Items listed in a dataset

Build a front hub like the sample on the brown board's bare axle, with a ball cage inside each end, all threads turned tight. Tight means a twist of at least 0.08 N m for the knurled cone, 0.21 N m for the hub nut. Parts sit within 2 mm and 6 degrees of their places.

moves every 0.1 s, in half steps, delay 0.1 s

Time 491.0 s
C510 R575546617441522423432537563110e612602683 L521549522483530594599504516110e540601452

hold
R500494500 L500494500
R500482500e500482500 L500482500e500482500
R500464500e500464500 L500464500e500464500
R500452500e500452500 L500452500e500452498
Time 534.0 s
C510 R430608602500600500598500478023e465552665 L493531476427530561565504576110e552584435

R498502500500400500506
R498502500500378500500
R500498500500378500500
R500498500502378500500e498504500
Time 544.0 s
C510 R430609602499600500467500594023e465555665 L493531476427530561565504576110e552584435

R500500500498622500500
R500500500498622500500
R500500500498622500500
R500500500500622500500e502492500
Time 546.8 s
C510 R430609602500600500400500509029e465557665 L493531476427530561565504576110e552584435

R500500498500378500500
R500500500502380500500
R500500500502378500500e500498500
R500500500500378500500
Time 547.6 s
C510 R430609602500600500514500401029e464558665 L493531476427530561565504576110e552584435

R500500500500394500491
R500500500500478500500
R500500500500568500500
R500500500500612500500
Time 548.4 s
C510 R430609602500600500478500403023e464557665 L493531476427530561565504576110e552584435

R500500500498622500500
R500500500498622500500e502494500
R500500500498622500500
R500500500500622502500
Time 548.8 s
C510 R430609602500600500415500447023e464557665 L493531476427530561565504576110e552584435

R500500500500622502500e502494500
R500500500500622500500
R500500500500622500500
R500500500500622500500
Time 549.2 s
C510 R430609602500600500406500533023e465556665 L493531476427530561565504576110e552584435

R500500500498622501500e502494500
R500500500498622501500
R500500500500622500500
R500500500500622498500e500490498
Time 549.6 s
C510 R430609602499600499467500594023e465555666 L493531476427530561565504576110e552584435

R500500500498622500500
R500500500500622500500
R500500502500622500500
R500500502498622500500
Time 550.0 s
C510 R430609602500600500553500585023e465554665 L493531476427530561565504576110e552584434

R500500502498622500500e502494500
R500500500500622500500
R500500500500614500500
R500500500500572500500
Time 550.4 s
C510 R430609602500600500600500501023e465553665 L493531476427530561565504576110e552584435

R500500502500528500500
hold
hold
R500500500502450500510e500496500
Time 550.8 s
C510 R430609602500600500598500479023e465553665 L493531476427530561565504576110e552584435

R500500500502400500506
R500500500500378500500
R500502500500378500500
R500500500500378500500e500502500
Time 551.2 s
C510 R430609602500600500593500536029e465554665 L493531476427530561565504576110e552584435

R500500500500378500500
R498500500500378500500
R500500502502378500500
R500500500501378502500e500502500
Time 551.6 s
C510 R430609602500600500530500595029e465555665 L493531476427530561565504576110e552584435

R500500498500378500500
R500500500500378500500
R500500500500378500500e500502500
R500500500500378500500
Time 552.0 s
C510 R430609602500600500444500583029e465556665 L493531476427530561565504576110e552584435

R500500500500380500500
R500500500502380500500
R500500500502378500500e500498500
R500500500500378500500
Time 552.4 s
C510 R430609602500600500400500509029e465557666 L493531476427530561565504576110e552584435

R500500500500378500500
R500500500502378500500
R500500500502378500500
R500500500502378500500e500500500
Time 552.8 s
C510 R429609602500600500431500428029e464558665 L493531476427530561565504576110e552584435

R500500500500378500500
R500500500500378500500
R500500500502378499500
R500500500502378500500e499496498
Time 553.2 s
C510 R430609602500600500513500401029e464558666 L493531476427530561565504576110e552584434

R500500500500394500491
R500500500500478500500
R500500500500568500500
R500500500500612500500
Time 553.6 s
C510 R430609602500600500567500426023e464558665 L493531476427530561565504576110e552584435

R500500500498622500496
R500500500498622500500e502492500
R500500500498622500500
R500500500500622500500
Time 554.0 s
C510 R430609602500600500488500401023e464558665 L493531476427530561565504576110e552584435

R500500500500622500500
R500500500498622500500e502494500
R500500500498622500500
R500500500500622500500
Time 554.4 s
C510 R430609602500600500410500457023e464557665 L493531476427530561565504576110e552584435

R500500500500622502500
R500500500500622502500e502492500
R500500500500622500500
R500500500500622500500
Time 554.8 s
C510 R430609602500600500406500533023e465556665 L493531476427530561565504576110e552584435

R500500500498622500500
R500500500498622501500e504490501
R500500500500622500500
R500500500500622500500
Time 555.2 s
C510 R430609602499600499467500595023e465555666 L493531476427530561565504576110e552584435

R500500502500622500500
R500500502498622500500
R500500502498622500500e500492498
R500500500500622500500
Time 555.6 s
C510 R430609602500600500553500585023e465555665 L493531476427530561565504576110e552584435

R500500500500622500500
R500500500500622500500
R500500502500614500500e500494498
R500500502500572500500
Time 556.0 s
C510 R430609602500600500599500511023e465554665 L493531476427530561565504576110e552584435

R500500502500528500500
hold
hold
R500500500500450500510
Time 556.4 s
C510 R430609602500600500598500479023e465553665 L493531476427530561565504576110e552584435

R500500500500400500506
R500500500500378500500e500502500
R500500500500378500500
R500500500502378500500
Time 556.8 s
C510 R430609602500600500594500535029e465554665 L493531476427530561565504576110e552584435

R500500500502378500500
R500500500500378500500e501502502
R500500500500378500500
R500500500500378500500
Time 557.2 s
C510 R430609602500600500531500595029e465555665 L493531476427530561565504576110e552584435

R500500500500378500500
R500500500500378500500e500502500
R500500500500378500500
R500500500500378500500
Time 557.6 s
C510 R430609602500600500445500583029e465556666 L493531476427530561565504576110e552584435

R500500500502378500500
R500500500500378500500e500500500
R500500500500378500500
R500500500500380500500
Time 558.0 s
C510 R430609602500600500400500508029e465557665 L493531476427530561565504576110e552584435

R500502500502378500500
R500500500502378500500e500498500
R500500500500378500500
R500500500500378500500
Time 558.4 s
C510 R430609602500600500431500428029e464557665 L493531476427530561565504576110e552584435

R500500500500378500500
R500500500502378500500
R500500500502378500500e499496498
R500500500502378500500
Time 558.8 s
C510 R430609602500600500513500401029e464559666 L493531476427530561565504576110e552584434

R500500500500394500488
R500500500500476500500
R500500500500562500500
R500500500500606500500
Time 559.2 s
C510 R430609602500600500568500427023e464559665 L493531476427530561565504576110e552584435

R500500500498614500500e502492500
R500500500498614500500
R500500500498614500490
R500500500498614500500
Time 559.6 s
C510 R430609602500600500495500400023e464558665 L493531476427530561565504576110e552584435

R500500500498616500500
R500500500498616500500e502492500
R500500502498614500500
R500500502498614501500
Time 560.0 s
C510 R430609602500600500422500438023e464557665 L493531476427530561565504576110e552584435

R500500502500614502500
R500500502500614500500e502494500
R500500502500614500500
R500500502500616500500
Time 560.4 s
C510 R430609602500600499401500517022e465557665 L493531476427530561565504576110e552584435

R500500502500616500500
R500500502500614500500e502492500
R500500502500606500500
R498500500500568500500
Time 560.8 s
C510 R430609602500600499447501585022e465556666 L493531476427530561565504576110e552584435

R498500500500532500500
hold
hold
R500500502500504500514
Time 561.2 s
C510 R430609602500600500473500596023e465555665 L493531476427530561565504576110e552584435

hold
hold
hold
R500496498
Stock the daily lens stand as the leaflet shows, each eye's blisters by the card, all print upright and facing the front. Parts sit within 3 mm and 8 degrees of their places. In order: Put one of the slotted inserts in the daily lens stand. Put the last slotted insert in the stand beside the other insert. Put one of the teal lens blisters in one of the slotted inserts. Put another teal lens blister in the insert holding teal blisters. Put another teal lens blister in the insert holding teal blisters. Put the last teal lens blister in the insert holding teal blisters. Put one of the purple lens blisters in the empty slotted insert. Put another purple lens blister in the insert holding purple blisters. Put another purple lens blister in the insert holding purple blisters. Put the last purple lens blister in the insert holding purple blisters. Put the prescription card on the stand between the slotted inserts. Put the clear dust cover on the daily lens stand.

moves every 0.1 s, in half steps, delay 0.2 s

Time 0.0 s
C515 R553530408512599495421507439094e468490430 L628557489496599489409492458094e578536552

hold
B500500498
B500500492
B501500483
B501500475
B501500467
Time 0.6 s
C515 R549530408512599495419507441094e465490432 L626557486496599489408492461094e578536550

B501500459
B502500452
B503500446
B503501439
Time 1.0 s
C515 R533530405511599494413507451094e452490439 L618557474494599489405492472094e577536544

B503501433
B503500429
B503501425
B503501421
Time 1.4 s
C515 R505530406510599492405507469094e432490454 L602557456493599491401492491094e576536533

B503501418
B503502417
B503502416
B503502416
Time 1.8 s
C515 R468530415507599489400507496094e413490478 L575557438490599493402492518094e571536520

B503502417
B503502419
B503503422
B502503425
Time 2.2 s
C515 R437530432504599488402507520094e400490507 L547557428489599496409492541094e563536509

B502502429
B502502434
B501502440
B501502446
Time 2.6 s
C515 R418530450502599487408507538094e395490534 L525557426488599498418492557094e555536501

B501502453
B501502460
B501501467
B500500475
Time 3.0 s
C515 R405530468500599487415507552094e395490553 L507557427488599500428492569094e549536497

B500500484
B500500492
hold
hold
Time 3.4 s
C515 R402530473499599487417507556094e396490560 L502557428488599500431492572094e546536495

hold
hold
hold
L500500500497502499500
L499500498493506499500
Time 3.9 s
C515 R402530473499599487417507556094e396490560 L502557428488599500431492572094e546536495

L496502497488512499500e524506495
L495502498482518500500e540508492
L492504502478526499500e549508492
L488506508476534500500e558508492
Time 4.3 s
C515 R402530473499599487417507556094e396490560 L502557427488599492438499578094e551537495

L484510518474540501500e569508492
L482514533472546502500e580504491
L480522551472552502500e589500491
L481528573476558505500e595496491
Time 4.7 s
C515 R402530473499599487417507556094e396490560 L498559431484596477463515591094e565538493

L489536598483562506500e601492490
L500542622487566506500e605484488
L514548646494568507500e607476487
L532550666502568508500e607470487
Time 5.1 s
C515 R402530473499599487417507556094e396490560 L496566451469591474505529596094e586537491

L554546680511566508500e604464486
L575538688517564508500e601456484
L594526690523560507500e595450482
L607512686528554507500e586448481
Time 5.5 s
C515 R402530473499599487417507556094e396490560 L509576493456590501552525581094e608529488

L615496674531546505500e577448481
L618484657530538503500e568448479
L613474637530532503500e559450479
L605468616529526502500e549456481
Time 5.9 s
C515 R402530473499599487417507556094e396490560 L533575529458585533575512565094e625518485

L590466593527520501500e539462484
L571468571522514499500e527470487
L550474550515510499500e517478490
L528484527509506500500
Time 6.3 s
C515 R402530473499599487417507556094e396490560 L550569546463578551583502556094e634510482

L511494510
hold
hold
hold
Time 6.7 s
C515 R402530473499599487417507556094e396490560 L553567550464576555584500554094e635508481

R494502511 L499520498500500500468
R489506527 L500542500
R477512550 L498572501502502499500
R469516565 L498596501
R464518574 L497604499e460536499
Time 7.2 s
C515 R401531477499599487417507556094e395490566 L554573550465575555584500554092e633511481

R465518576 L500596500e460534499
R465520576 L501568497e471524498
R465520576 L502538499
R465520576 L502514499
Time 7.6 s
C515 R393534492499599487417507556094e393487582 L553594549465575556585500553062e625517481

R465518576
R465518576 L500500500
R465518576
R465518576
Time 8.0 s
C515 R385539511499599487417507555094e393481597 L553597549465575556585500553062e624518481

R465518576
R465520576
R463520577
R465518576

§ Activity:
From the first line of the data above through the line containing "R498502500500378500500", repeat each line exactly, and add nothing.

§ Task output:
Build a front hub like the sample on the brown board's bare axle, with a ball cage inside each end, all threads turned tight. Tight means a twist of at least 0.08 N m for the knurled cone, 0.21 N m for the hub nut. Parts sit within 2 mm and 6 degrees of their places.

moves every 0.1 s, in half steps, delay 0.1 s

Time 491.0 s
C510 R575546617441522423432537563110e612602683 L521549522483530594599504516110e540601452

hold
R500494500 L500494500
R500482500e500482500 L500482500e500482500
R500464500e500464500 L500464500e500464500
R500452500e500452500 L500452500e500452498
Time 534.0 s
C510 R430608602500600500598500478023e465552665 L493531476427530561565504576110e552584435

R498502500500400500506
R498502500500378500500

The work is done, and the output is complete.